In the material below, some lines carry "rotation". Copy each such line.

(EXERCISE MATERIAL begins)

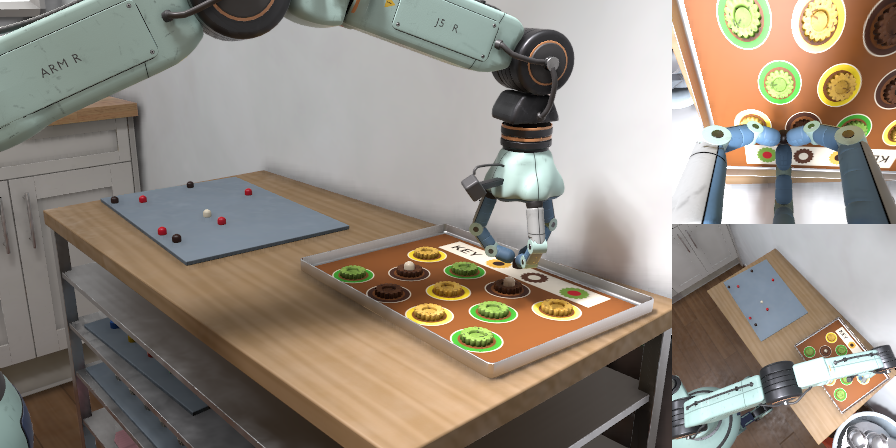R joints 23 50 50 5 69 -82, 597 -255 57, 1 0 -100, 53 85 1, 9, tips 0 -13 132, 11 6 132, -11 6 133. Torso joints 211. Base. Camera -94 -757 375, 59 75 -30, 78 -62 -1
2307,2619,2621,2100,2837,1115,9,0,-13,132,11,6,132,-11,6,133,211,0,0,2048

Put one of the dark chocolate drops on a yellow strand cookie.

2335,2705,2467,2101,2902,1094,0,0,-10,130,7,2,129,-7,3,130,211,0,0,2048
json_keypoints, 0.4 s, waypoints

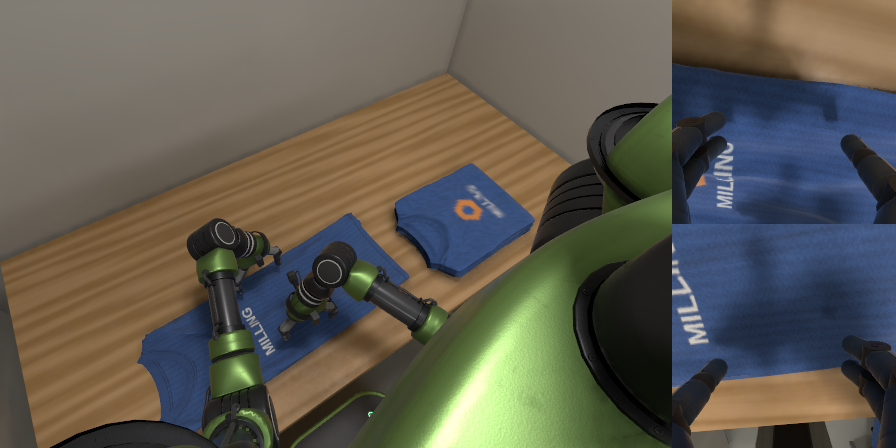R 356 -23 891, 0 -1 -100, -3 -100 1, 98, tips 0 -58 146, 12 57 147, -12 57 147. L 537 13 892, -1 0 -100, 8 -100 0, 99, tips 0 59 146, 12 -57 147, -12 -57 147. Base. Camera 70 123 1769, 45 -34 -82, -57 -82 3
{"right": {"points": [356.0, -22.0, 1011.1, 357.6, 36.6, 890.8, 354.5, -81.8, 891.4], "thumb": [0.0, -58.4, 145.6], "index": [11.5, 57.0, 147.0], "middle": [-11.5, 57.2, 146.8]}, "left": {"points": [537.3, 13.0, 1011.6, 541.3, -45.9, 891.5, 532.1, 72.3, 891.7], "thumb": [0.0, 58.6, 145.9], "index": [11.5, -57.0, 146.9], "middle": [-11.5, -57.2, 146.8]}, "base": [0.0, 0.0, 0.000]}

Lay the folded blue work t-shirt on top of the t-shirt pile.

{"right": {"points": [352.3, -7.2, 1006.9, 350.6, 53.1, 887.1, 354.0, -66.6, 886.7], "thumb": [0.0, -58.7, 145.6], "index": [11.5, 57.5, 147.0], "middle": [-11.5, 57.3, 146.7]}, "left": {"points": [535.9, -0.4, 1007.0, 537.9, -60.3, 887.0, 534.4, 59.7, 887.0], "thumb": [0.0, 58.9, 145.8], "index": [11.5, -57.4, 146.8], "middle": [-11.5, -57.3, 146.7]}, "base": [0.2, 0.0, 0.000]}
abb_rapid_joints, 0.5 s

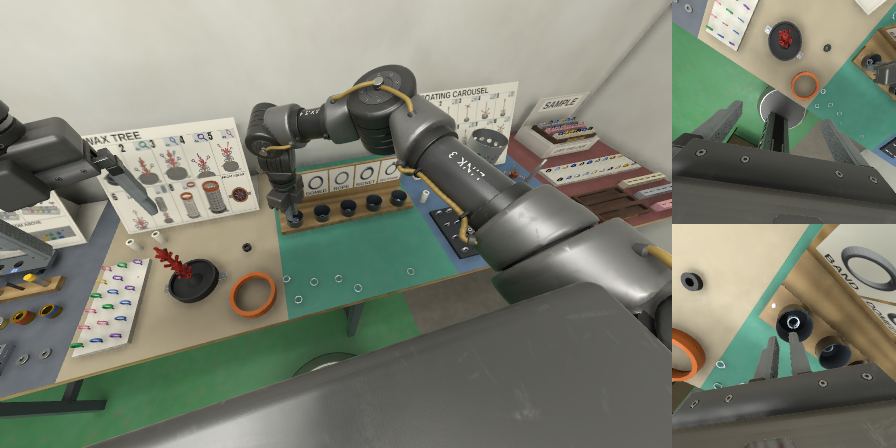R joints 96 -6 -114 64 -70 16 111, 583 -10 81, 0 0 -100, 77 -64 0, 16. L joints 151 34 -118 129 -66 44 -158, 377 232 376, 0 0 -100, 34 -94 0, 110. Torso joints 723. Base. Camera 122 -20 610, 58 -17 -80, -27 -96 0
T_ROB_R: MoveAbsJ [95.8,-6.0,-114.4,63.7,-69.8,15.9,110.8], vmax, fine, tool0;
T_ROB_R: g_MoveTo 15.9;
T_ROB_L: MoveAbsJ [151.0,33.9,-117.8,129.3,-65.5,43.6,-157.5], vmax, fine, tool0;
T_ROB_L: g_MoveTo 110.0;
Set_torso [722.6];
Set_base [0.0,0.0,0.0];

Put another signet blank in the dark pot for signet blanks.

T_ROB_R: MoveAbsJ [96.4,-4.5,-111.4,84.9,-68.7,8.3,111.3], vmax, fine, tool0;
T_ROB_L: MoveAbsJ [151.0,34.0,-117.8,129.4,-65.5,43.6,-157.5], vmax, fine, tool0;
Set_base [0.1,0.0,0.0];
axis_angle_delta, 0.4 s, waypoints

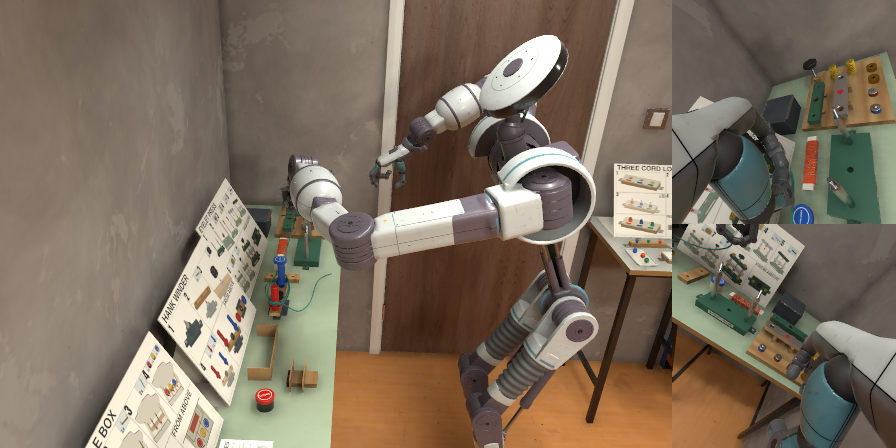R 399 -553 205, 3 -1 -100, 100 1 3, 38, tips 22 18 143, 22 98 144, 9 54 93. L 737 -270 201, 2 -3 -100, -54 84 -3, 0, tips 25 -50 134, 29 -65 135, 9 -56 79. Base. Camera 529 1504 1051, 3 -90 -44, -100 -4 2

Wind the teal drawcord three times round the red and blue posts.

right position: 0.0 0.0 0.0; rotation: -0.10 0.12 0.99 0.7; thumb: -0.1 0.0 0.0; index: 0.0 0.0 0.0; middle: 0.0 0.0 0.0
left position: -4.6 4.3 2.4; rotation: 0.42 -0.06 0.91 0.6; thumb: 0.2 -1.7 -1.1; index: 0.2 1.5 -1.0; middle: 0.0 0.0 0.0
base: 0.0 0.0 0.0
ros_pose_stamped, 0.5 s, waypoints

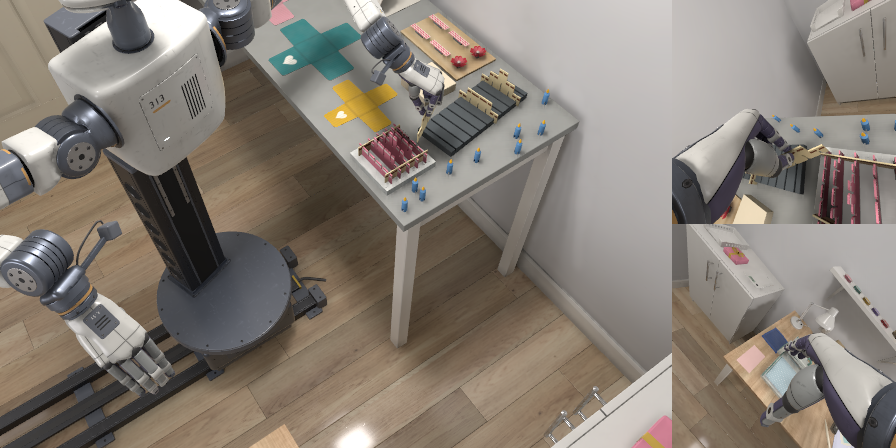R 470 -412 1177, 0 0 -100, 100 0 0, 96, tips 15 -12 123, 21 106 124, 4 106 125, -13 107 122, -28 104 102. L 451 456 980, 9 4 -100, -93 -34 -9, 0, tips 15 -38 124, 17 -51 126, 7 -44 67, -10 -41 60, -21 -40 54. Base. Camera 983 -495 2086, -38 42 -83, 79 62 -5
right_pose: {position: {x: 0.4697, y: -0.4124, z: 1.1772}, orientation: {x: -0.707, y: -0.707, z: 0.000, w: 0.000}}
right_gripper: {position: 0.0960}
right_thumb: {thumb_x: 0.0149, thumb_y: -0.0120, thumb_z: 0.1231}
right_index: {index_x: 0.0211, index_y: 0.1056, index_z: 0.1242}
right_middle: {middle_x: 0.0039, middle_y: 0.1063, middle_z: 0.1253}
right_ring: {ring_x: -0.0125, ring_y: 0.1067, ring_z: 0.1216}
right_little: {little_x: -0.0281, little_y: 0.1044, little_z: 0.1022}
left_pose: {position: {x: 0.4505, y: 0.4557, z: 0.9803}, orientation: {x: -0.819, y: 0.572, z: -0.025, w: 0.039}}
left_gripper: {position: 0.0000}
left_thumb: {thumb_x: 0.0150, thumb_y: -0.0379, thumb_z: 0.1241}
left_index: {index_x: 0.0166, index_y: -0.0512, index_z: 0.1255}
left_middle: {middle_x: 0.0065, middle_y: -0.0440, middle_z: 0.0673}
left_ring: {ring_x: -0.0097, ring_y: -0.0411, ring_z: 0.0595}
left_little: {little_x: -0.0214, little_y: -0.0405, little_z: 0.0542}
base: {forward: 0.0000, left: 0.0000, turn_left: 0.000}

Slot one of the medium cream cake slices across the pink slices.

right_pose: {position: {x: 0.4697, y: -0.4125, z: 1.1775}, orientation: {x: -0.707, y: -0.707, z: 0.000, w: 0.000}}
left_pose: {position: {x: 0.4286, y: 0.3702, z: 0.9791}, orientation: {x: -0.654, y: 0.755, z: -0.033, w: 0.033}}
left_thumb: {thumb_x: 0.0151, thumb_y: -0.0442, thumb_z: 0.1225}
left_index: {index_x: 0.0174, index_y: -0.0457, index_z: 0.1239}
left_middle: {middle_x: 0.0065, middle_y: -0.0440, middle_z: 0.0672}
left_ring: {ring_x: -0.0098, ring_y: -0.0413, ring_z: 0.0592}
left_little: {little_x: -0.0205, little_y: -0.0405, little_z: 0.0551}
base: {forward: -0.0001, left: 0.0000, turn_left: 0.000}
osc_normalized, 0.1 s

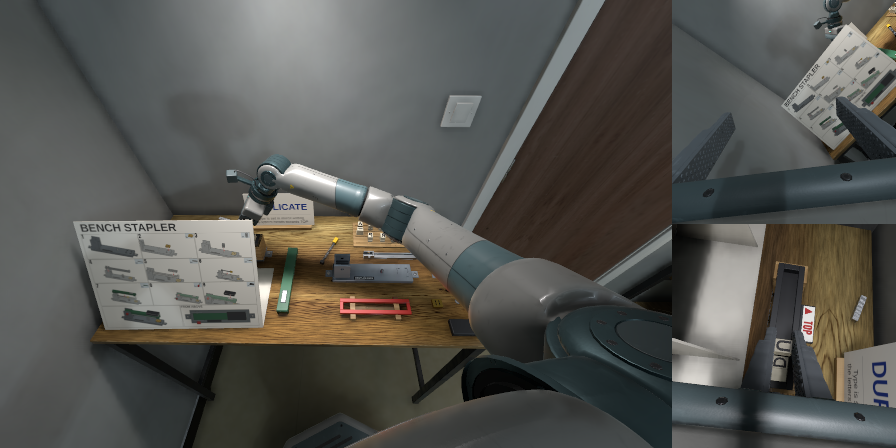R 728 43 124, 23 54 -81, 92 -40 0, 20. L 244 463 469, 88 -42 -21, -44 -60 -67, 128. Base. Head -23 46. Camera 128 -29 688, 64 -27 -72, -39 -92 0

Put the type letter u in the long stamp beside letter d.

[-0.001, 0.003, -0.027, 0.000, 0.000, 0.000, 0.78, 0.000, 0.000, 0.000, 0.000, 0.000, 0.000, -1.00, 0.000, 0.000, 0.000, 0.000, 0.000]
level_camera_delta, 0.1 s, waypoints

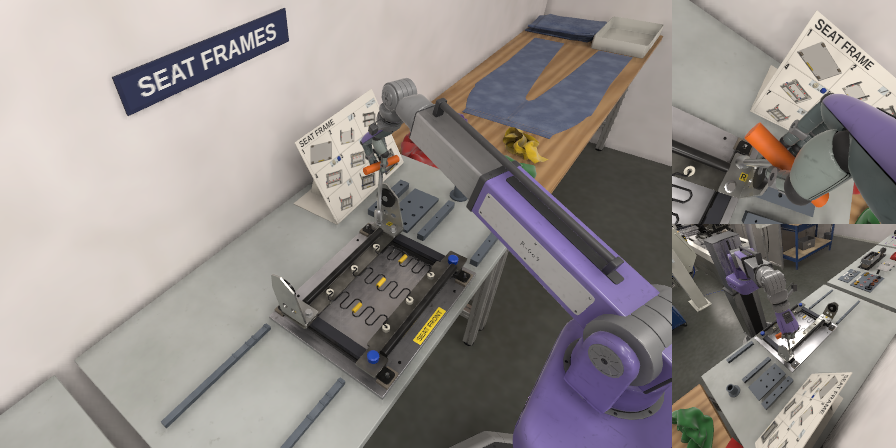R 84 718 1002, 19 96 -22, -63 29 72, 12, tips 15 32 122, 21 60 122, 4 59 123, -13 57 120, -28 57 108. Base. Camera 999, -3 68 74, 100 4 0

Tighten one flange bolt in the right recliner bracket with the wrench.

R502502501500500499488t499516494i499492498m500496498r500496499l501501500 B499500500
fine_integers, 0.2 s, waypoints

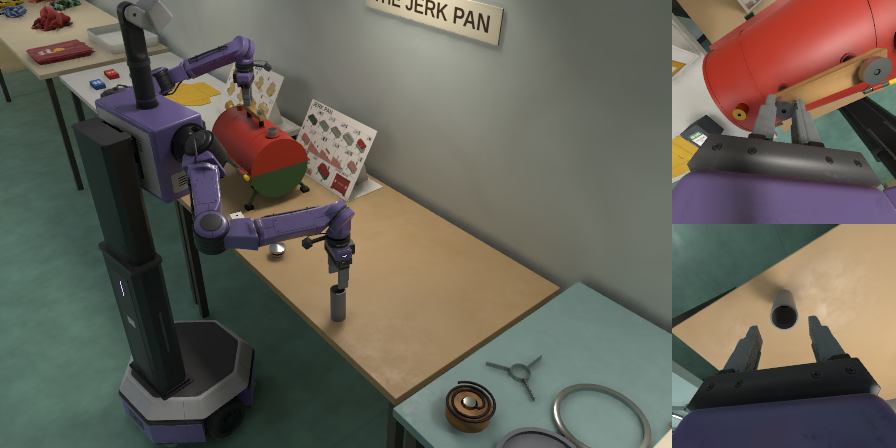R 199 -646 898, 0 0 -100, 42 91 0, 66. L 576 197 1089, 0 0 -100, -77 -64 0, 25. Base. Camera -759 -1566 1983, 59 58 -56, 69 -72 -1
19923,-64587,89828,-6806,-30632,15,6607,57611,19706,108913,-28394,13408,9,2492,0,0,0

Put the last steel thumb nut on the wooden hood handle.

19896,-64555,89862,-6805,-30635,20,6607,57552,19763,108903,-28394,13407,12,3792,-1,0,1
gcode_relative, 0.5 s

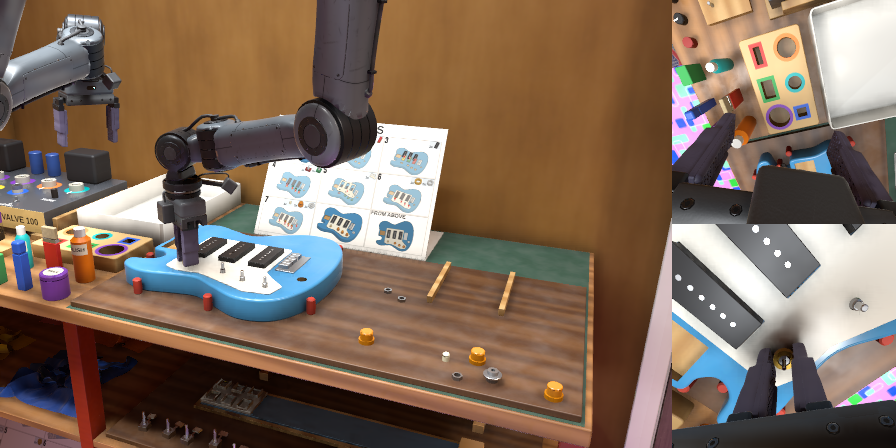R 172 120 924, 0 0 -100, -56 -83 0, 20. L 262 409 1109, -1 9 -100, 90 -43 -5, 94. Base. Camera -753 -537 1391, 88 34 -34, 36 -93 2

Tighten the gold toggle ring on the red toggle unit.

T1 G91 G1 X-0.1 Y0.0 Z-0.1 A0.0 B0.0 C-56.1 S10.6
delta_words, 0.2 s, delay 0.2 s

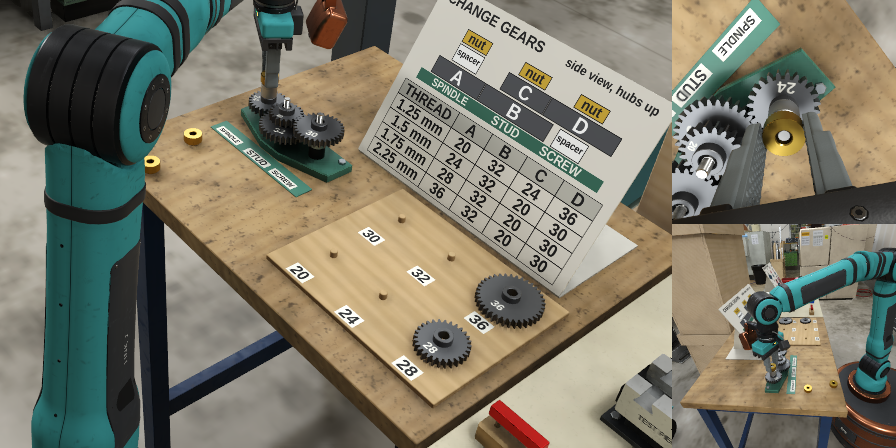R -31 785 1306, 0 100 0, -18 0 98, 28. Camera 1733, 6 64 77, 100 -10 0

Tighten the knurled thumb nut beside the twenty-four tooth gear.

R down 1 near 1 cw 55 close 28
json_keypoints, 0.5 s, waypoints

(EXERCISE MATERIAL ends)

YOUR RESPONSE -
right position: 0.0 0.0 0.0; rotation: -0.10 0.12 0.99 0.7; thumb: -0.1 0.0 0.0; index: 0.0 0.0 0.0; middle: 0.0 0.0 0.0
left position: -4.6 4.3 2.4; rotation: 0.42 -0.06 0.91 0.6; thumb: 0.2 -1.7 -1.1; index: 0.2 1.5 -1.0; middle: 0.0 0.0 0.0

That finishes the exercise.